[Maturing]

A mixture distribution combines multiple component distributions with specified weights. The resulting distribution can model complex, multimodal data by representing it as a weighted sum of simpler distributions.

dist_mixture(..., weights = numeric())

Arguments

...

Distributions to be used in the mixture. Can be any distributional objects.

weights

A numeric vector of non-negative weights that sum to 1. The length must match the number of distributions passed to .... Each weight \(w_i\) represents the probability that a random draw comes from the \(i\)-th component distribution.

Details

In the following, let \(X\) be a mixture random variable composed of \(K\) component distributions \(F_1, F_2, \ldots, F_K\) with corresponding weights \(w_1, w_2, \ldots, w_K\) where \(\sum_{i=1}^K w_i = 1\) and \(w_i \geq 0\) for all \(i\).

Support: The union of the supports of all component distributions

Mean:

For univariate mixtures: $$ E(X) = \sum_{i=1}^K w_i \mu_i $$

where \(\mu_i\) is the mean of the \(i\)-th component distribution.

For multivariate mixtures: $$ E(\mathbf{X}) = \sum_{i=1}^K w_i \boldsymbol{\mu}_i $$

where \(\boldsymbol{\mu}_i\) is the mean vector of the \(i\)-th component distribution.

Variance:

For univariate mixtures: $$ \text{Var}(X) = \sum_{i=1}^K w_i (\mu_i^2 + \sigma_i^2) - \left(\sum_{i=1}^K w_i \mu_i\right)^2 $$

where \(\sigma_i^2\) is the variance of the \(i\)-th component distribution.

Covariance:

For multivariate mixtures: $$ \text{Cov}(\mathbf{X}) = \sum_{i=1}^K w_i \left[ (\boldsymbol{\mu}_i - \bar{\boldsymbol{\mu}})(\boldsymbol{\mu}_i - \bar{\boldsymbol{\mu}})^T + \boldsymbol{\Sigma}_i \right] $$

where \(\bar{\boldsymbol{\mu}} = \sum_{i=1}^K w_i \boldsymbol{\mu}_i\) is the overall mean vector and \(\boldsymbol{\Sigma}_i\) is the covariance matrix of the \(i\)-th component distribution.

Probability density/mass function (p.d.f/p.m.f):

$$ f(x) = \sum_{i=1}^K w_i f_i(x) $$

where \(f_i(x)\) is the density or mass function of the \(i\)-th component distribution.

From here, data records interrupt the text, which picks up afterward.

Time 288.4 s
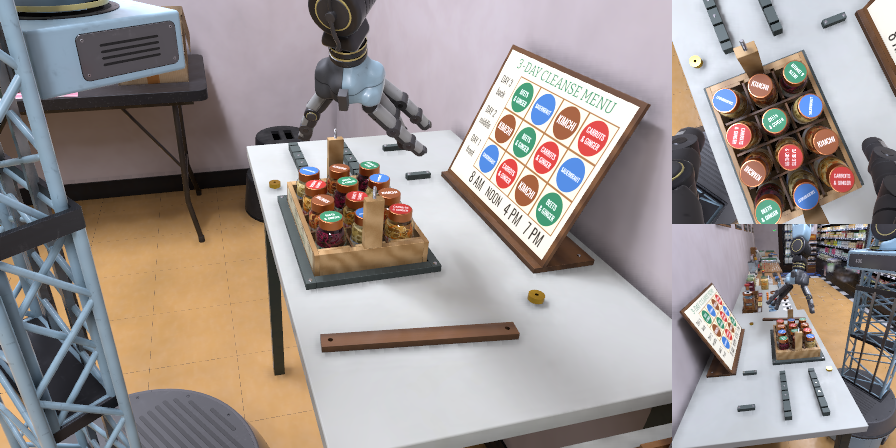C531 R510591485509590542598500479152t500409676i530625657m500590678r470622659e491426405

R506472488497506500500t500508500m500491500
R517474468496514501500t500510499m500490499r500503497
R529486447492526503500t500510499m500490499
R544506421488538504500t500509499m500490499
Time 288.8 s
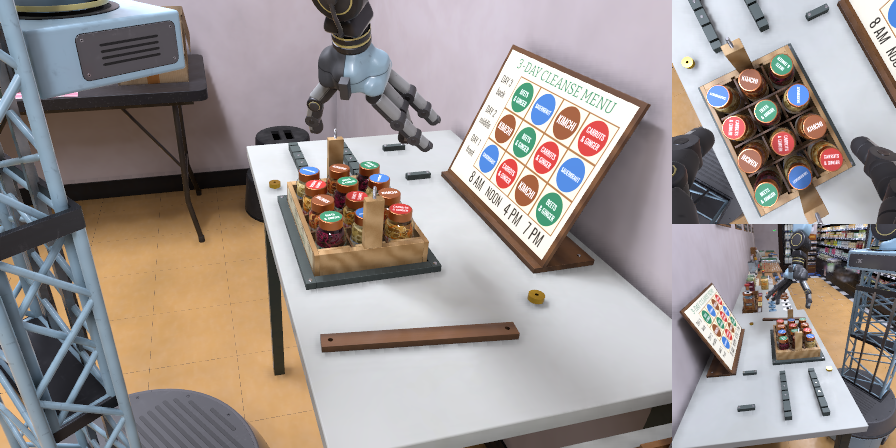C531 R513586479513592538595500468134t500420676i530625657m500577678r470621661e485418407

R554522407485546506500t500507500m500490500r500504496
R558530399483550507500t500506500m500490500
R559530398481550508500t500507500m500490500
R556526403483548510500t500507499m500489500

Cumulative distribution function (c.d.f):

For univariate mixtures: $$ F(x) = \sum_{i=1}^K w_i F_i(x) $$

where \(F_i(x)\) is the c.d.f. of the \(i\)-th component distribution.

For multivariate mixtures, the c.d.f. is approximated numerically.

Quantile function:

For univariate mixtures, the quantile function has no closed form and is computed numerically by inverting the c.d.f. using root-finding (stats::uniroot()).

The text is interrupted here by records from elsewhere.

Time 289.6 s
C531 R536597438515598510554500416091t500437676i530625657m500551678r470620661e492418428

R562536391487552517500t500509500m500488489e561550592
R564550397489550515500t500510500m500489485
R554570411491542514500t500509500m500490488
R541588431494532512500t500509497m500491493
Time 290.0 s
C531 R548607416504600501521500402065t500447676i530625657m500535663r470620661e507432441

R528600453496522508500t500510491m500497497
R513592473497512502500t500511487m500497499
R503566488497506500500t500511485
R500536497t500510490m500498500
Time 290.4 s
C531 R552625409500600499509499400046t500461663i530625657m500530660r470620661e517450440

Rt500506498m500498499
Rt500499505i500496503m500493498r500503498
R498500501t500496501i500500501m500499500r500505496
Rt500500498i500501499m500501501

For multivariate mixtures, quantiles are not yet implemented.

Examples

# Univariate mixture of two normal distributions
dist <- dist_mixture(dist_normal(0, 1), dist_normal(5, 2), weights = c(0.3, 0.7))
dist
#> <distribution[1]>
#> [1] mixture(0.3*N(0, 1), 0.7*N(5, 4))

mean(dist)
#> [1] 3.5
variance(dist)
#> [1] 8.35

density(dist, 2)
#> [1] 0.06152845
cdf(dist, 2)
#> [1] 0.33994
quantile(dist, 0.5)
#> [1] 3.868233

generate(dist, 10)
#> [[1]]
#>  [1] 4.6444025 4.3243424 8.7675729 0.8420943 4.7689489 2.8547610 5.3473468
#>  [8] 6.2028003 5.1936014 0.8386283
#>